It remains to be seen what the effect will be of news about CSG reported by Bloomberg the day after Tuesday’s meeting. CSG was told about a month ago by the U.S. Securities and Exchange Commission the agency is poised to bring civil charges against the Memphis firm, according to the Bloomberg report.
The SEC sent CSG a Wells Notice, which is a formal alert the federal agency soon will bring a civil enforcement action. Upon receiving the Wells Notice, a firm like CSG would still have a chance to convince representatives of the SEC there’s not enough evidence to bring a case in court.
CSG told the county’s chief administrative officer – who was at this week’s pension board meeting – about the Wells Notice, according to Shelby County mayor A C Wharton Jr. Both Wharton and county CAO Jim Huntzicker knew about the Wells Notice, but neither they nor CSG representatives said anything about it at the meeting.

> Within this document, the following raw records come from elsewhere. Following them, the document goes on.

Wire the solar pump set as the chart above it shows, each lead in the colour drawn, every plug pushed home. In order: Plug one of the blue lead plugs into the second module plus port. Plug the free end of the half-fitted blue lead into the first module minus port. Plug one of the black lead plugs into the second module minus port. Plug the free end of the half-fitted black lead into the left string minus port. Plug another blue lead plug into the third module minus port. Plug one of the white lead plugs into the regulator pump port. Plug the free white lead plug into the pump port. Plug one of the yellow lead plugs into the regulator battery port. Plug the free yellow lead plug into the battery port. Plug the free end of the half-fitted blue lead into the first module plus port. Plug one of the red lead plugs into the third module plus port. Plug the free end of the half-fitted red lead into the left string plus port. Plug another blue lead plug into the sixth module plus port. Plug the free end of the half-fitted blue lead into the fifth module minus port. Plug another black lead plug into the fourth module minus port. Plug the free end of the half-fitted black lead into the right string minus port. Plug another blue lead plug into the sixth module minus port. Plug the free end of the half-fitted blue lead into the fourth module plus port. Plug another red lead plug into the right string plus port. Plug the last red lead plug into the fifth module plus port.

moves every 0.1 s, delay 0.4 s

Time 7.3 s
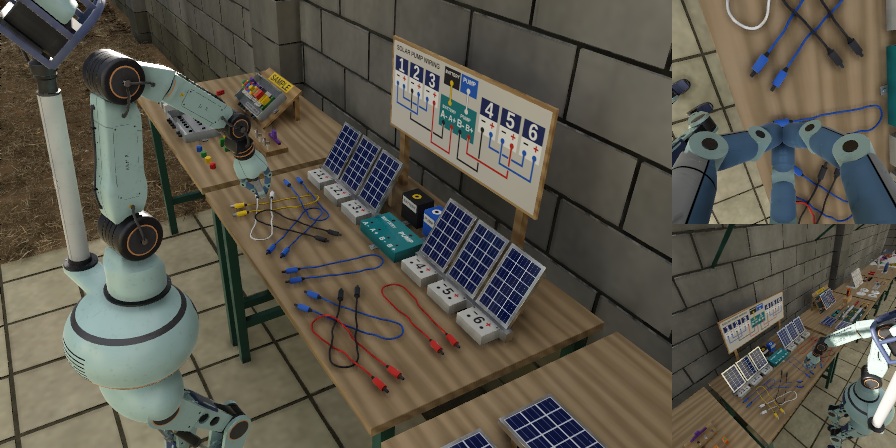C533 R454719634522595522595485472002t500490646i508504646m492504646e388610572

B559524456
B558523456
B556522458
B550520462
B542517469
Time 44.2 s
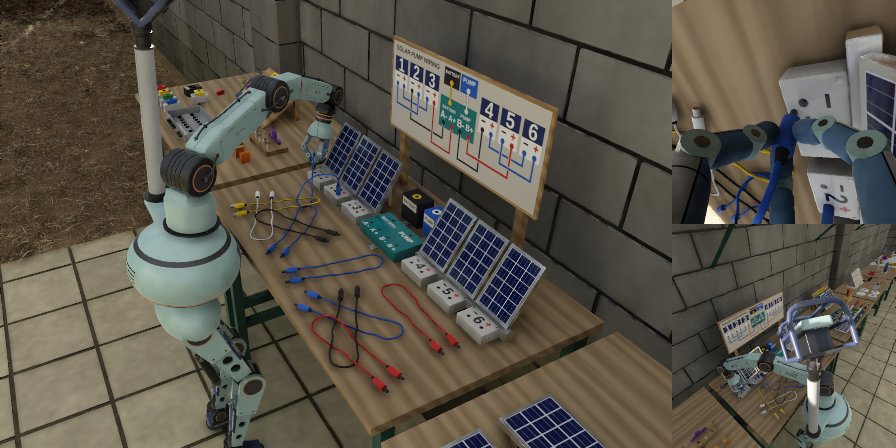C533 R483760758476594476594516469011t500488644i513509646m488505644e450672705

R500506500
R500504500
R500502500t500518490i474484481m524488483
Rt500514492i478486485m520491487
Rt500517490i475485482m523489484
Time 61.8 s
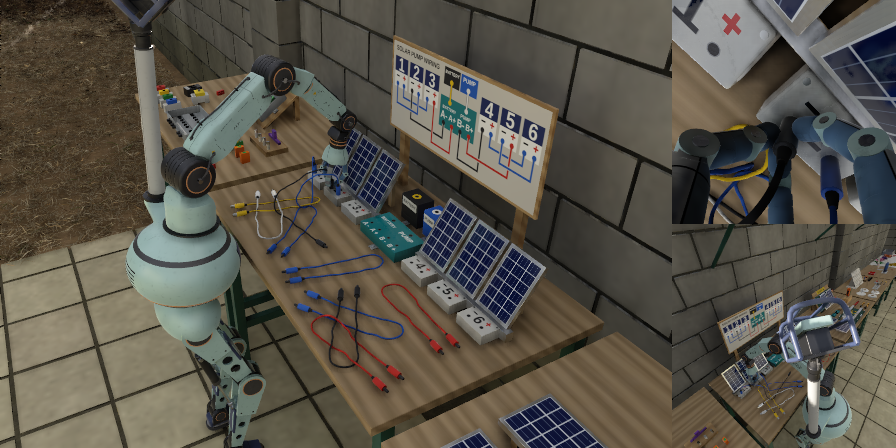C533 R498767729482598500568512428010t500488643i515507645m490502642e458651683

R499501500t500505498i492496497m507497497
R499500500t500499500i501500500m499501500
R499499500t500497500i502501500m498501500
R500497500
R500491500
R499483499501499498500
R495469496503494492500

When asked by one pension board member to elaborate in general on any pending legal action against the firm, CSG co-founder Fred Hodges was blunt.
“We haven’t been charged with anything,” he said.

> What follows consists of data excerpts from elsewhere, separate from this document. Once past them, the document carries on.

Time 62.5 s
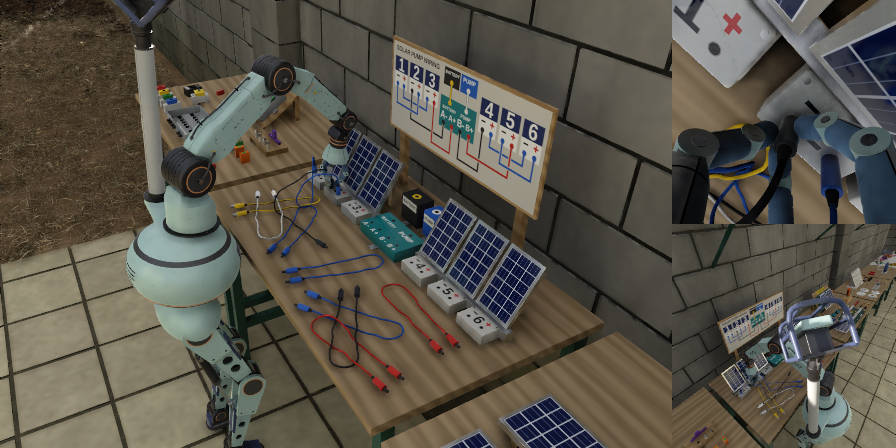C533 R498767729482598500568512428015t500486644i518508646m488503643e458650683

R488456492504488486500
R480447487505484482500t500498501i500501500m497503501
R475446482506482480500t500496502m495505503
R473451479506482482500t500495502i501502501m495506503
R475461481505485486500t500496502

Hodges added that the company has “never paid as much as a pack of gum to buy an account” and that the company has had three problems with regulators. He did not include the Wells Notice in that list.
Recent critical press coverage of CSG has followed several high profile episodes of late involving the company, including its link to the outer edges of the so-called “pay to play” pension consulting scandal unfolding in New York.

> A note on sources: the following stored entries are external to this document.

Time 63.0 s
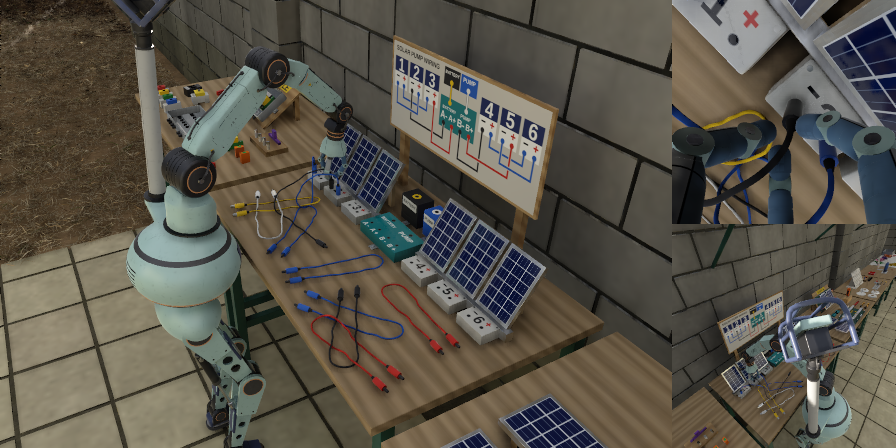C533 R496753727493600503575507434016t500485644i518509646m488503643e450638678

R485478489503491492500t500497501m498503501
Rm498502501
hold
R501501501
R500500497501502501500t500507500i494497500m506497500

A complaint filed in March by the SEC against two political figures in New York says CSG was approached to pay “what amounted to a kickback demand” to get additional business from New York’s retirement fund.
“I get very emotional about this,” Hodges told the county’s pension board. “The relationship we’ve got down here is very important. How were we to know the New York trustee might be a crook? Or that the chief investment officer might be on the take?”
The day before Bloomberg reported news about the Wells Notice, the county pension board expressed satisfaction with the company and criticized the recent media scrutiny, including an article in the June issue of Forbes magazine titled “Tainted Pension Fund Advice.” That article noted a litany of supposed red flags surrounding CSG’s arrangement with the county.
The general consensus around the table in the mayor’s eighth floor conference room in the County Administration Building was that CSG has served the county well, helped the county’s pension fund perform successfully and that should be what mattered most.
Wharton told the board the group nevertheless will be voting on several items at its August meeting to clear up some lingering questions.
“I still feel there’s a need for the board to have access to a greater level of independent expertise,” Wharton told The Daily News. “I want to go on record on this: performance is not the only indicator. If performance had been the only important barometer, then Bernie Madoff should not be in jail. His investments were performing.”